Le choix dépend de l’objectif et du contexte d’utilisation. Une montée en compétence “tournage” privilégie des exercices répétés (équilibrage, marche, changements de direction, double opérateur). Une montée en compétence “contenus web” privilégie la rapidité de setup et la cohérence des livrables.

  • Autodidacte : utile pour comprendre les bases, mais la progression peut être irrégulière sans retours structurés.
  • MOOC et ressources gratuites : utiles pour compléter, mais rarement centrés sur des cas plateau réalistes.
  • Formation vidéo structurée : progression par étapes, démonstrations reproductibles, exercices, et validation des acquis ; Elephorm s’inscrit dans ce format avec des formateurs experts et un certificat de fin de formation.
  • Présentiel ou école : pratique encadrée sur matériel, pertinente pour consolider une gestuelle et un cadre de sécurité.

Une formation continue cinéma peut aussi s’orienter vers des financements selon le statut (par exemple via dispositifs type CPF, Afdas ou France Travail), selon l’éligibilité du parcours choisi.

Quel est le métier le mieux payé dans le cinéma ?

Il n’existe pas de réponse unique, car les rémunérations dépendent du budget des productions, du statut (salarié, intermittent, indépendant), et de la notoriété. En pratique, les postes à forte responsabilité artistique ou économique figurent souvent parmi les mieux rémunérés.

  • Le producteur, lorsque le projet se finance et se diffuse largement.
  • Le réalisateur, lorsque la filmographie et la demande permettent de négocier.
  • Certains postes techniques très spécialisés, sur des productions à gros budget.

Sur des parcours orientés image, la spécialisation (stabilisation, optiques, conduite double opérateur, rigs véhicule) peut aussi améliorer la valeur marché, à condition d’être prouvée par des projets et une bande-démo.

Quel est le salaire d’un producteur de films ?

Le salaire d’un producteur varie fortement selon le type de production, la structure (société établie ou indépendante) et les mécanismes de financement. Sur des projets diffusés largement, la rémunération peut combiner salaire, frais de production et recettes.
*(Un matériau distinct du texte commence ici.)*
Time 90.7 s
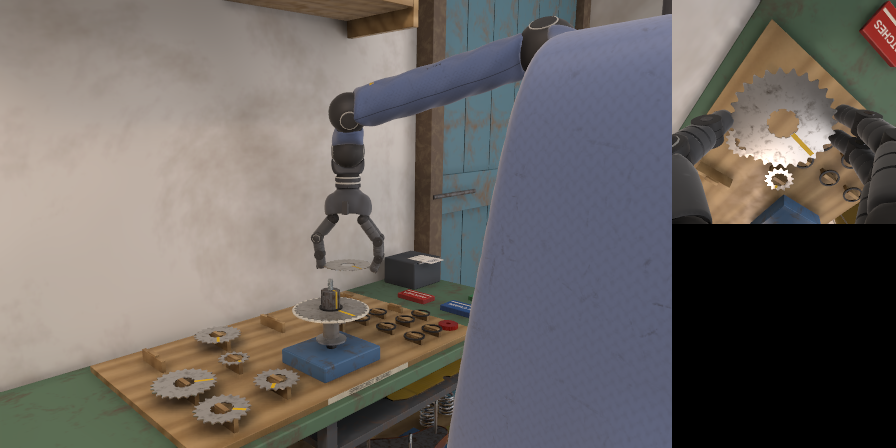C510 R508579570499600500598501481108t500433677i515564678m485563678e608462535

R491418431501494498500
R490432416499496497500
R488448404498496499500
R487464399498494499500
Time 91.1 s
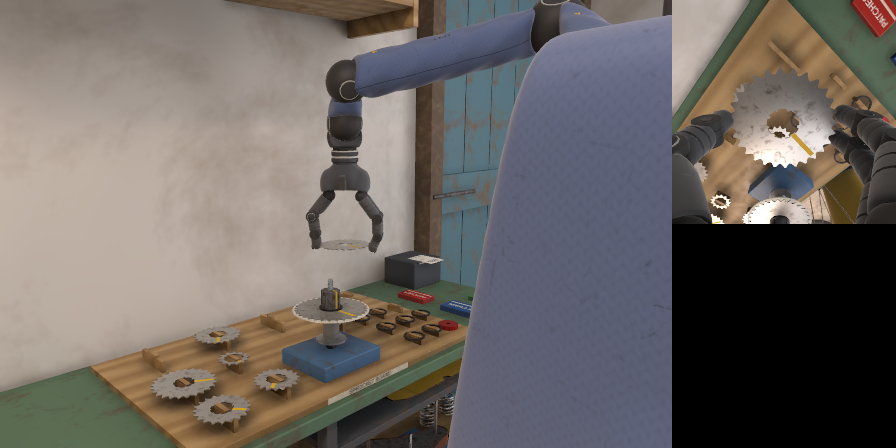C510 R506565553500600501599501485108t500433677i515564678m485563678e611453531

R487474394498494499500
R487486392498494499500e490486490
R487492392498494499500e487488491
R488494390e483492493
À titre indicatif, certaines estimations de marché situent un minimum autour de 3 000 € bruts par mois, avec des niveaux pouvant monter vers 6 500 € bruts par mois pour des profils très expérimentés, selon les responsabilités et l’ampleur des projets. Ces ordres de grandeur restent variables et ne remplacent pas une analyse au cas par cas des contrats et des conventions applicables.

MoVI est-il adapté aux tournages légers et aux smartphones ?
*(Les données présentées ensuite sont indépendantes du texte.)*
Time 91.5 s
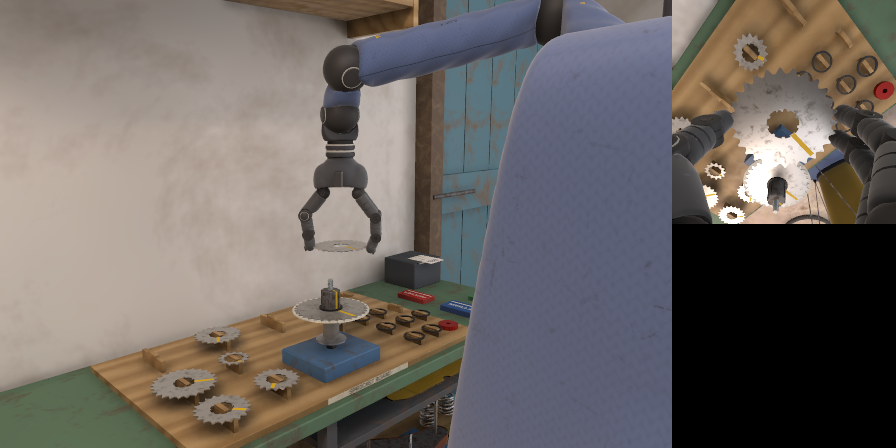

MoVI couvre historiquement plusieurs usages, dont des configurations très légères. L’enjeu principal n’est pas uniquement le poids, mais l’équilibrage réel du setup : smartphone, coque, optique additionnelle, filtre et micro peuvent dépasser les limites mécaniques ou déplacer fortement le centre de gravité.

Pour un usage léger, la priorité consiste à conserver un montage simple et reproductible, puis à tester la stabilité sur des mouvements concrets (marche, demi-tours, escaliers). Si la production vise surtout des contenus courts, un stabilisateur plus compact peut suffire ; si la production vise des mouvements plus exigeants et une conduite plus fine, l’écosystème MoVI et ses options de contrôle prennent plus de sens.